To whom it may concern,

 

Angie did not plan to kill herself or check-in to a mental institution. She was of sound mind, and told everyone she worked with that this was the case. But, she was leaving soon and wrote a note about it in her zine: “I may be sitting on a thin mattress in the St. Louis county lockup by the time you read this. I want everyone to know I am not contemplating suicide. I am not hearing voices. I am not seeing things that are not there. If you are reading this after August 1993, then I have tried and failed to skip town with my parent’s checkbook. I am not depressed or otherwise mentally unstable. I am calm. I will be good. I will wait for my trial if it ever comes, but they will likely send me to Idaho, to a wilderness reform camp for rich girls. If another copy of this zine is never printed, you will know why. If you want to help me, I love you, but you can’t.”

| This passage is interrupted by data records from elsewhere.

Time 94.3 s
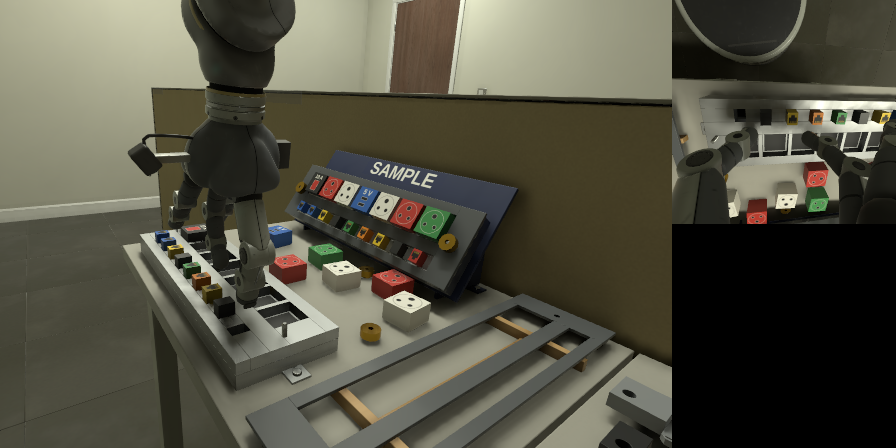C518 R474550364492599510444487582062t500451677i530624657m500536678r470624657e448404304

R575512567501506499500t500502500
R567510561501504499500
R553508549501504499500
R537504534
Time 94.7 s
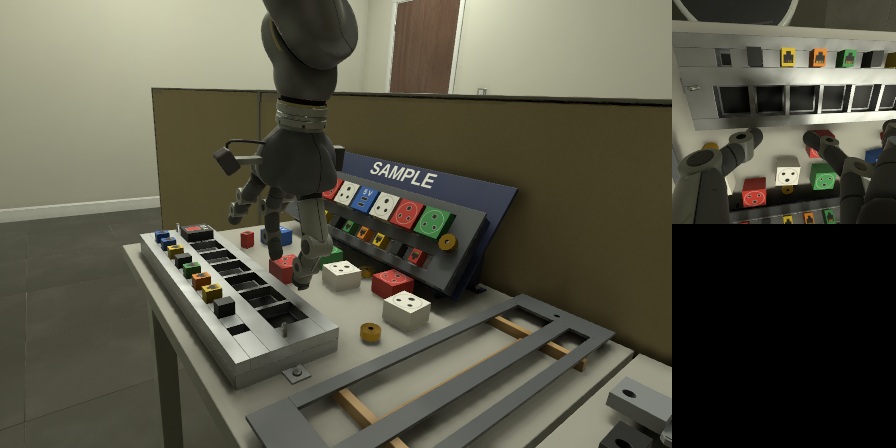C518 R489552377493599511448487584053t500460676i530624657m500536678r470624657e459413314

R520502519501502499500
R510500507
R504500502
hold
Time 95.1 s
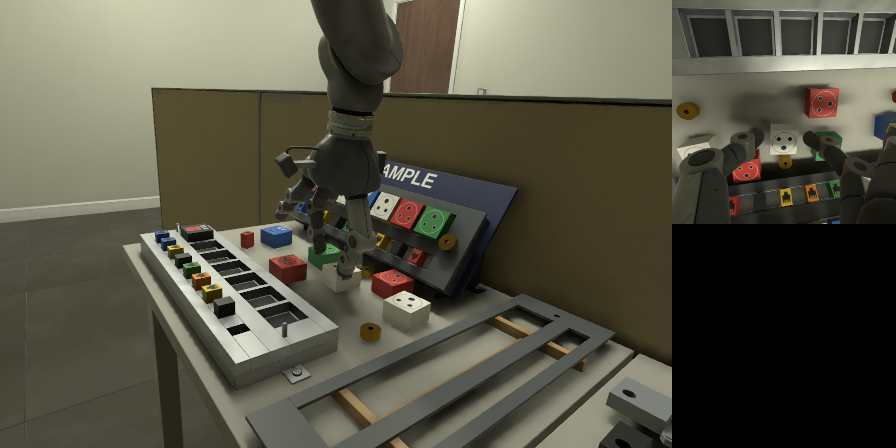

Angie Chouteau was the daughter of René-Auguste Chouteau Jr. the Fifth. Her mother was Deandra Desloge-Lacléde, and in that way, the Chouteau family held a grand prize for in-breeding. Both St. Louis’ founding father names under one roof— Lacléde and Chouteau are like Romulus and Remus. Lacléde and Chouteau were L & C before Lewis and Clark. They were the Lewis and Clark of their era; then the doofus brothers panhandled their way up the Missouri at Jefferson’s request, standing on the shoulders of giants, shitting on every tribe from the confluence to the Pacific. That’s how Angie saw it anyway.

Her father believed these founding men were angels of another land; pure souls forging into the darkness, confronting every obstacle with gun in one hand, cash in the other. Angie did not know anything at all about county lockup. She knew how thin the mattresses are in the Richmond Heights Police Station; she knew the sheets are like paper. Inmates and guards could both agree they disliked spoiled white girls. Spoiled white girls are rare birds in the nets; one shake and they’re gone.

She heard sirens down Washington Ave; it was July—they had to keep the factory windows open or else the floor cooks. Angie wrapped her legs around the stool legs for better leverage, tilting into her work table; an industrial-sized wooden spool laid on its side, same as their dinner table, same as the TV stand, and the costume tables which held Victor’s rambling wardrobe. Sometimes, in the middle of the day, the big cement stone beneath her chair, their floor, radiated heat like a brick in the oven. At night it gets freezing cold. Angie was going to miss standing outside on the fire-escape with no shoes on, letting her bare feet relax on the harsh iron grating, having a cigarette with the pit bull across the alley, Bowser. Bowser and all these things she’d come to know about her cooperative squatting situation were about to be snapped up by the past.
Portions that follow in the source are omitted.